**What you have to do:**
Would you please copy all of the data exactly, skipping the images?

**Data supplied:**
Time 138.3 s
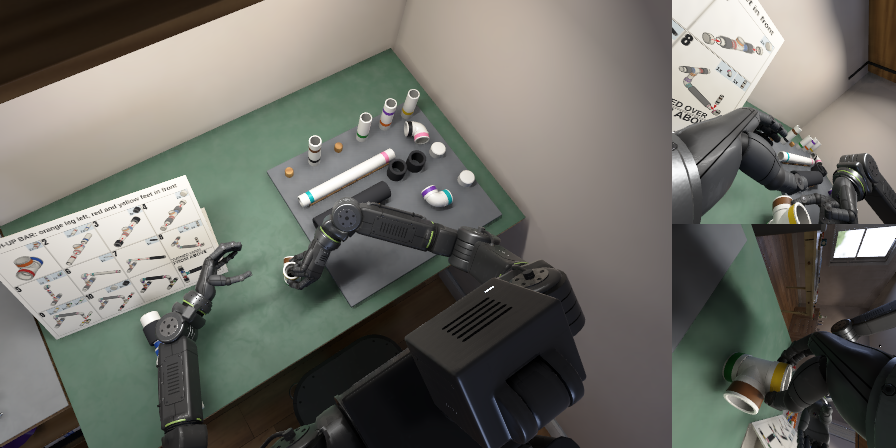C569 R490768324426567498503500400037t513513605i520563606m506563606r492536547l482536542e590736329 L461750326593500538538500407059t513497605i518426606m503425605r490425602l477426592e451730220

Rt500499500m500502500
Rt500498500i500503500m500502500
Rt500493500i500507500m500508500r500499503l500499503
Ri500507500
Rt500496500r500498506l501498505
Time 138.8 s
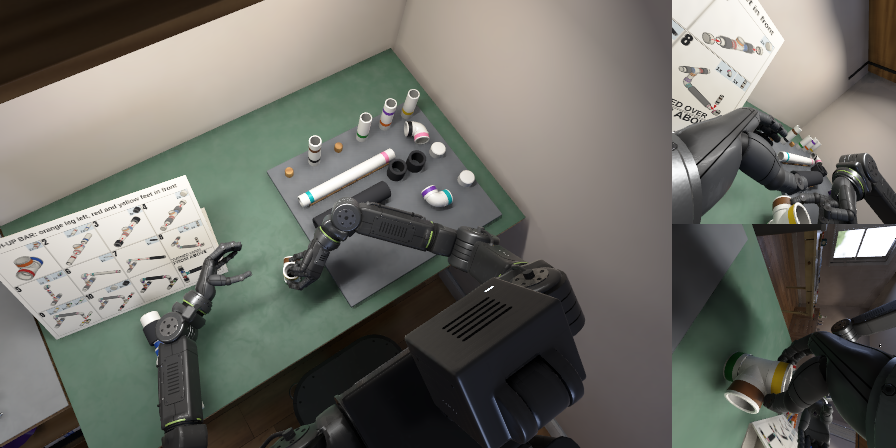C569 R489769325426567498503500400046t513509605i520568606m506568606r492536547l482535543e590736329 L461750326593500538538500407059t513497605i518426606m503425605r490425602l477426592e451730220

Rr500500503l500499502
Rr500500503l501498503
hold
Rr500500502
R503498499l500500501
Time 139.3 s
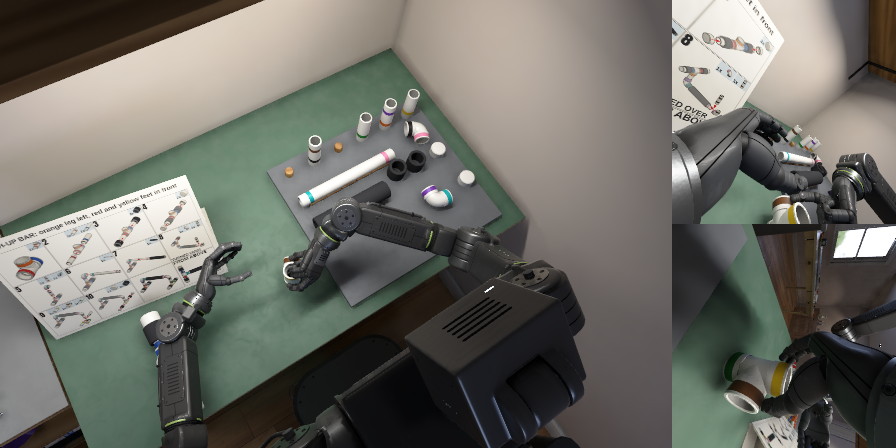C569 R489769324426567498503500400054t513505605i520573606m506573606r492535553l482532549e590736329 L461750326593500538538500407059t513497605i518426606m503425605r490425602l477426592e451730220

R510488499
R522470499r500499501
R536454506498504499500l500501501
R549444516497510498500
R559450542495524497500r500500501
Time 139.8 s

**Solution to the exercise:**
Time 138.3 s
C569 R490768324426567498503500400037t513513605i520563606m506563606r492536547l482536542e590736329 L461750326593500538538500407059t513497605i518426606m503425605r490425602l477426592e451730220

Rt500499500m500502500
Rt500498500i500503500m500502500
Rt500493500i500507500m500508500r500499503l500499503
Ri500507500
Rt500496500r500498506l501498505
Time 138.8 s
C569 R489769325426567498503500400046t513509605i520568606m506568606r492536547l482535543e590736329 L461750326593500538538500407059t513497605i518426606m503425605r490425602l477426592e451730220

Rr500500503l500499502
Rr500500503l501498503
hold
Rr500500502
R503498499l500500501
Time 139.3 s
C569 R489769324426567498503500400054t513505605i520573606m506573606r492535553l482532549e590736329 L461750326593500538538500407059t513497605i518426606m503425605r490425602l477426592e451730220

R510488499
R522470499r500499501
R536454506498504499500l500501501
R549444516497510498500
R559450542495524497500r500500501
Time 139.8 s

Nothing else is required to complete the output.